• OpenCV AI Kit as a solid stereo camera option

    Bryan Lyon01/12/2021 at 02:10 1 comment


    The newest stereo cameras have done most of what I was hoping to accomplish here with this project.  It's not super-cheap, but it can be run on next to any source since it has onboard processing.

    I've just started playing with mine, but so far it was cheap enough that I grabbed 3 Oak-Ds just in case I could get them to work for a project.

    While I still think that 2k cameras aren't enough for pure-stereo vision with quality depth, hopefully the powerful onboard controller chip (the Movidius-X, the same chip in the Neural Compute Stick 2.) may allow for enough processing (including AI) to make the depth signal high quality and clear.

  • Cool new options

    Bryan Lyon12/05/2016 at 20:47 0 comments

    As time goes one, more and more options are becoming available. This is of course, as I expected, I only hopped to be farther along on this project when this time came.
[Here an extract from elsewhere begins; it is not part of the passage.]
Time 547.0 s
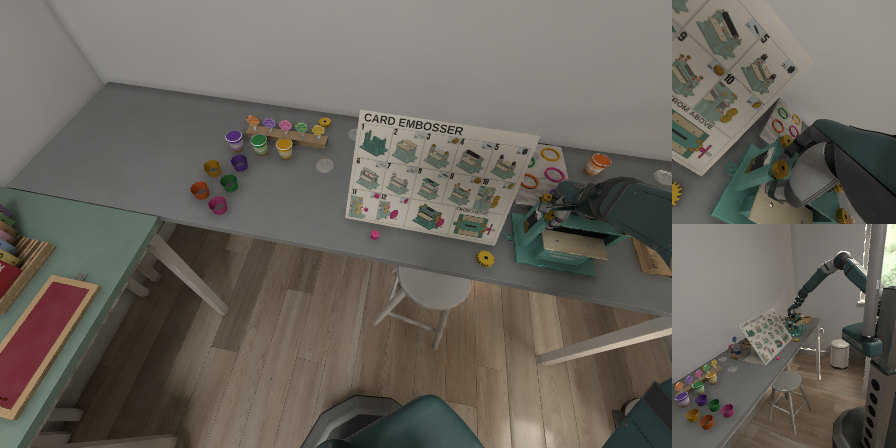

    Right now, there is a kickstarter going on for a new SOC board. You can find it at https://www.kickstarter.com/projects/1771382379/firefly-rk3399-six-core-64-bit-high-performance-pl?ref=user_menu . This board is interesting because it contains dual MIPI-CSI ports. This is, as you know, a critical part for moving on. The board is rather pricey at $160 each (A few $140 early birds available at the time of writing). I've sent a message to the makers of this board and hope to talk to them more about it's future developments.
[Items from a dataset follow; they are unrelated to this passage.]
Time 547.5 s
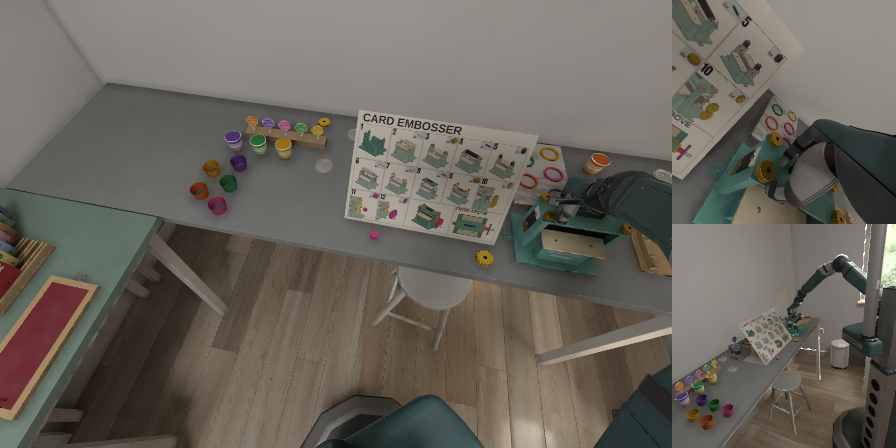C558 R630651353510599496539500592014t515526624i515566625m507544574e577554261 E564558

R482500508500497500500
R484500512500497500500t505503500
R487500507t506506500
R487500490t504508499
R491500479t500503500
    Another project that I've been following since Maker Faire this summer is http://www.sub2r.com/ . They're aiming to offer FPGA powered cameras. Now, they do intend to offer dual camera boards, but also interestingly because of the FPGA and the design, it's possible to link two of these cameras into a makeshift dual camera setup. This is an extremely pricey but amazingly powerful system since you can do anything you need, all the way down to the firmware. They're hoping to demonstrate full frame uncompressed 4k video in the next few weeks, I'm excited to see that and have been in contact with the men behind the project. They're keeping me up to date with the developments and are excited with getting their cameras into our hands.
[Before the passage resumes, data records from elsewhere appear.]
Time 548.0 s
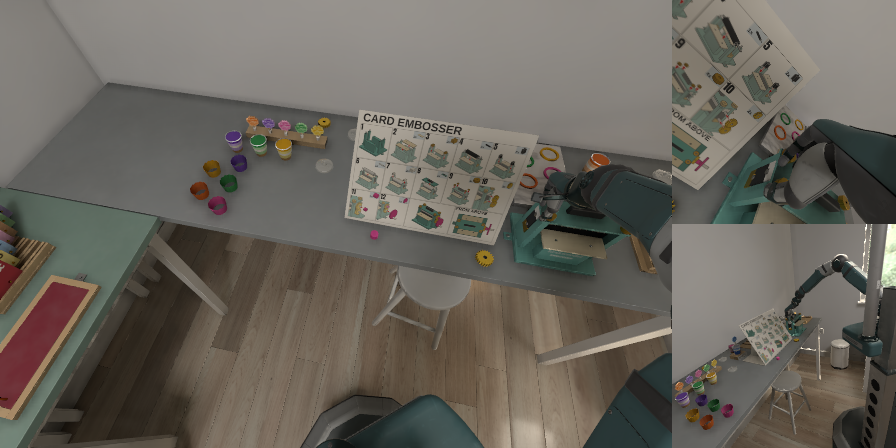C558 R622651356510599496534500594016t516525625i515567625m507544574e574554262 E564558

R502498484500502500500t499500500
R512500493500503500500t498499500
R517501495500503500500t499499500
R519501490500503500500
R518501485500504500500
    Finally, I've gone and gotten myself Lytro Illum camera. These are interesting because they can do a lot of stereoscopic camera tricks with a single lens! By capturing the light field instead of just a 2d array of pixels, the camera can recreate the 3d environment after the fact. This is amazingly cool and it lets you play with 3d photos using a single lensed camera. The company behind them is actually developing the technology into high end VR camera systems.

    The project itself is still in a sort of holding pattern, but I'm excited to see what comes out soon. As always, if you're willing to help out feel free to toss me a line and let me know what you'd be interested in doing.

  • New Toy

    Bryan Lyon11/17/2016 at 17:42 0 comments

    I recently purchased a Lytro Illum camera. This camera is much father from my goal of a DIY Stereo camera, but it provides some interesting features I think are worthy of talking about. The Lytro is a light field camera, meaning it doesn't just capture a 2d image, but captures both the "normal" data of color and intensity as well as adding another piece of information, direction. This lets the camera do many of the features of stereoscopic cameras with a single sensor!

    This is pretty incredible as it allows 3d photos from a single lens and eliminates many of the calibration issues of a stereo camera. It does cause other issues, in that you're relying on highly technical work done by other people and can't get to all the data. Lytro does have some very open scripts (written in python) that let you do a lot of things with the camera and it's data, but I'm still checking all that out.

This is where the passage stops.